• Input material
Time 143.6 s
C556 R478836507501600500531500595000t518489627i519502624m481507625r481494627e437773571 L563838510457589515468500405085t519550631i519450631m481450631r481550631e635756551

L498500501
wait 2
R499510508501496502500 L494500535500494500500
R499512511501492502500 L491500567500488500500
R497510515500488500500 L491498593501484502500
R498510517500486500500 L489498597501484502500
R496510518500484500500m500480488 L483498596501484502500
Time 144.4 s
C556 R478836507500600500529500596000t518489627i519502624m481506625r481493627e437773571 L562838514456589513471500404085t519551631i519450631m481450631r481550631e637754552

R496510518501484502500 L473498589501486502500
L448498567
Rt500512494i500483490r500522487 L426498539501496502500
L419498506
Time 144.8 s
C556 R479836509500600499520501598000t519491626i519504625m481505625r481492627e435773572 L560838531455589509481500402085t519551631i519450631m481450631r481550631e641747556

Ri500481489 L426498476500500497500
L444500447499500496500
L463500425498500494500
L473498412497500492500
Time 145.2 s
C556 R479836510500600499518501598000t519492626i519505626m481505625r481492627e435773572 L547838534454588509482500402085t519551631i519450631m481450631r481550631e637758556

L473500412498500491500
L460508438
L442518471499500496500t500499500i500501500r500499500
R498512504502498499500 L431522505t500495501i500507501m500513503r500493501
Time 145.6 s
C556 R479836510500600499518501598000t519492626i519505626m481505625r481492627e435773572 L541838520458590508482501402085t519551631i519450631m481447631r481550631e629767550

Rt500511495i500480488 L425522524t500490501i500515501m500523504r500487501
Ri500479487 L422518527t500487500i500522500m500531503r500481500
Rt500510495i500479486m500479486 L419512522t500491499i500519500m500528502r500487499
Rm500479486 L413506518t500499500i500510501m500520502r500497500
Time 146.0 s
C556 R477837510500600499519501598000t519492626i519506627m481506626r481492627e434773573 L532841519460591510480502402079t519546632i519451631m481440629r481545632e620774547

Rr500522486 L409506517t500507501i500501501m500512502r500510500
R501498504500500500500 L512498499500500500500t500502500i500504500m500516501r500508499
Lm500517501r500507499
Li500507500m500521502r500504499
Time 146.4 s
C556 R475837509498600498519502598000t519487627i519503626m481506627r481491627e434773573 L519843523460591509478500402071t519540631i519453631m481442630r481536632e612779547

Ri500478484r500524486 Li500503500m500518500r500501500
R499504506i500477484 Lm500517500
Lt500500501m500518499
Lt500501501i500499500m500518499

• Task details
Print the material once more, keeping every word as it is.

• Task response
Time 143.6 s
C556 R478836507501600500531500595000t518489627i519502624m481507625r481494627e437773571 L563838510457589515468500405085t519550631i519450631m481450631r481550631e635756551

L498500501
wait 2
R499510508501496502500 L494500535500494500500
R499512511501492502500 L491500567500488500500
R497510515500488500500 L491498593501484502500
R498510517500486500500 L489498597501484502500
R496510518500484500500m500480488 L483498596501484502500
Time 144.4 s
C556 R478836507500600500529500596000t518489627i519502624m481506625r481493627e437773571 L562838514456589513471500404085t519551631i519450631m481450631r481550631e637754552

R496510518501484502500 L473498589501486502500
L448498567
Rt500512494i500483490r500522487 L426498539501496502500
L419498506
Time 144.8 s
C556 R479836509500600499520501598000t519491626i519504625m481505625r481492627e435773572 L560838531455589509481500402085t519551631i519450631m481450631r481550631e641747556

Ri500481489 L426498476500500497500
L444500447499500496500
L463500425498500494500
L473498412497500492500
Time 145.2 s
C556 R479836510500600499518501598000t519492626i519505626m481505625r481492627e435773572 L547838534454588509482500402085t519551631i519450631m481450631r481550631e637758556

L473500412498500491500
L460508438
L442518471499500496500t500499500i500501500r500499500
R498512504502498499500 L431522505t500495501i500507501m500513503r500493501
Time 145.6 s
C556 R479836510500600499518501598000t519492626i519505626m481505625r481492627e435773572 L541838520458590508482501402085t519551631i519450631m481447631r481550631e629767550

Rt500511495i500480488 L425522524t500490501i500515501m500523504r500487501
Ri500479487 L422518527t500487500i500522500m500531503r500481500
Rt500510495i500479486m500479486 L419512522t500491499i500519500m500528502r500487499
Rm500479486 L413506518t500499500i500510501m500520502r500497500
Time 146.0 s
C556 R477837510500600499519501598000t519492626i519506627m481506626r481492627e434773573 L532841519460591510480502402079t519546632i519451631m481440629r481545632e620774547

Rr500522486 L409506517t500507501i500501501m500512502r500510500
R501498504500500500500 L512498499500500500500t500502500i500504500m500516501r500508499
Lm500517501r500507499
Li500507500m500521502r500504499
Time 146.4 s
C556 R475837509498600498519502598000t519487627i519503626m481506627r481491627e434773573 L519843523460591509478500402071t519540631i519453631m481442630r481536632e612779547

Ri500478484r500524486 Li500503500m500518500r500501500
R499504506i500477484 Lm500517500
Lt500500501m500518499
Lt500501501i500499500m500518499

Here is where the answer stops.